In this scenario the PCR test is telling you that on day 3 you were unlikely to transmit, it’s not telling you much at all about the later days.
So an important question is: how long after a negative test is it safe to assume someone can’t transmit the virus? It all depends on how quickly viral load can change. This is something that has been modelled and measured. Below are three example models (B,C,D):
And a few more:
Viral load rises rapidly in the beginning, peaks, and then falls as a person (hopefully) recovers. A negative test on the way ‘down’ from the peak is safe for a long time: the person is recovering, the viral load will only get lower! But what the way ‘up’ to the peak is another story. Viral load typically rose pre-Delta-variant by about 100x/day on the way up.
For the Delta variant things move somewhat faster, but there just isn’t much good data on how much faster. The best estimate I came up with is to look at the time from first exposure to first positive PCR test (testing daily). This seems to have shrunk from ~6 days pre-Delta to ~4 days with Delta based on contact tracing of an outbreak in China. Assuming exponential growth on the way ‘up’ to the peak, that suggests that viral load can rise with Delta by as much as 1000x/day.
Going back to the test sensitivity curves, and assuming the Delta variant, this means that a negative PCR test is good for at least a day longer than a negative antigen test, being sensitive to 1000x smaller viral loads. That gives:
- 24 hours where the viral load is below almost all thresholds of safety ($10^5\mathrm{copies/mL}$)
- 8 more hours (32 total) below $10^6\mathrm{copies/mL}$
- 8 more hours (40 total) below $10^7\mathrm{copies/mL}$
By contrast negative antigen tests don’t provide a long safe window:
- 8 hours where viral load is likely to be under $10^6\mathrm{copies/mL}$
- 8 more hours (16 total) below $10^7\mathrm{copies/mL}$
This all agrees pretty well with a (largely pre-Delta) study comparing viral culture tests with PCR and antigen tests, which found that you can expect PCR to turn positive about a day before antigen tests, and that both are highly sensitive (90+%) by the time viral cultures (VeroE6TM) turn positive, which they use as a proxy for ‘When is viral load high enough to cause infection?’ (though there are considerable uncertainties in that analogy).
Takeaway
- Negative PCR tests likely give at least a day, and more likely 32-40 hours, of safety against transmission.

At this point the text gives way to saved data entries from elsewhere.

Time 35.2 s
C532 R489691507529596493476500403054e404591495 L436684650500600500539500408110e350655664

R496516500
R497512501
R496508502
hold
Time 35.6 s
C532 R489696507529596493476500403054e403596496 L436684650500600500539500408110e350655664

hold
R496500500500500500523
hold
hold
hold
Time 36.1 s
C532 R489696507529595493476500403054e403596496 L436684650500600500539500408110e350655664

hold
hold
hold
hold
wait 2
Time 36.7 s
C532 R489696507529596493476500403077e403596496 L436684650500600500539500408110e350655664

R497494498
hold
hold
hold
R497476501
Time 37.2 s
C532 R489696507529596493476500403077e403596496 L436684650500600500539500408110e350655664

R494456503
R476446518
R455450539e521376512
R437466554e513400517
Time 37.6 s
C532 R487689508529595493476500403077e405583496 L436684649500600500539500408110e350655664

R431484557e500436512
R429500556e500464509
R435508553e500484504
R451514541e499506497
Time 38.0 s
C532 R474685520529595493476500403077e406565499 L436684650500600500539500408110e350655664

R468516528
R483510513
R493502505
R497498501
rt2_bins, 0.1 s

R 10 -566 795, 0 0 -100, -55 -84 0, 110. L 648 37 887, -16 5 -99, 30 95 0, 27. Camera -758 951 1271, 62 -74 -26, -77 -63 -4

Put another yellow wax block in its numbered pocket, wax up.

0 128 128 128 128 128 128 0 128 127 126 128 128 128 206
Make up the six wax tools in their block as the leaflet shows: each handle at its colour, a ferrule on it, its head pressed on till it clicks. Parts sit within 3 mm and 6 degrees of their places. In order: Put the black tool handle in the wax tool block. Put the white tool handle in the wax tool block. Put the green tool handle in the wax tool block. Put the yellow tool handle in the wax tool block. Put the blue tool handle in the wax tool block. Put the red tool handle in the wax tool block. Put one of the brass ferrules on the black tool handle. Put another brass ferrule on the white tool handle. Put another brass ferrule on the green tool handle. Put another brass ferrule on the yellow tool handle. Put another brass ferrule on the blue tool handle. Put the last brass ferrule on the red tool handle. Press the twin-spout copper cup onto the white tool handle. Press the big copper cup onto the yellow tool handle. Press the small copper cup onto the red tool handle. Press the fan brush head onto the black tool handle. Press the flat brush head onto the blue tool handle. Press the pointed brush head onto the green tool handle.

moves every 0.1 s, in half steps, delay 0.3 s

- Negative antigen tests give more like 8-16 hours depending on how transmission varies with viral load.
- The safety window is from the time the sample was taken! A PCR test that takes 24 hours to come back isn’t any better than a rapid antigen test. A PCR test that takes 48 hours to come back is strictly worse.
So the mantra with rapid antigen tests should really be ‘test early test often’. They’re a great way to limit exposure, and a negative test means a person is unlikely to transmit in the immediate future, but it seems like they really do need to be done frequently to be effective.
Thanks to Katherine McDaniel and Chris Said for helpful comments.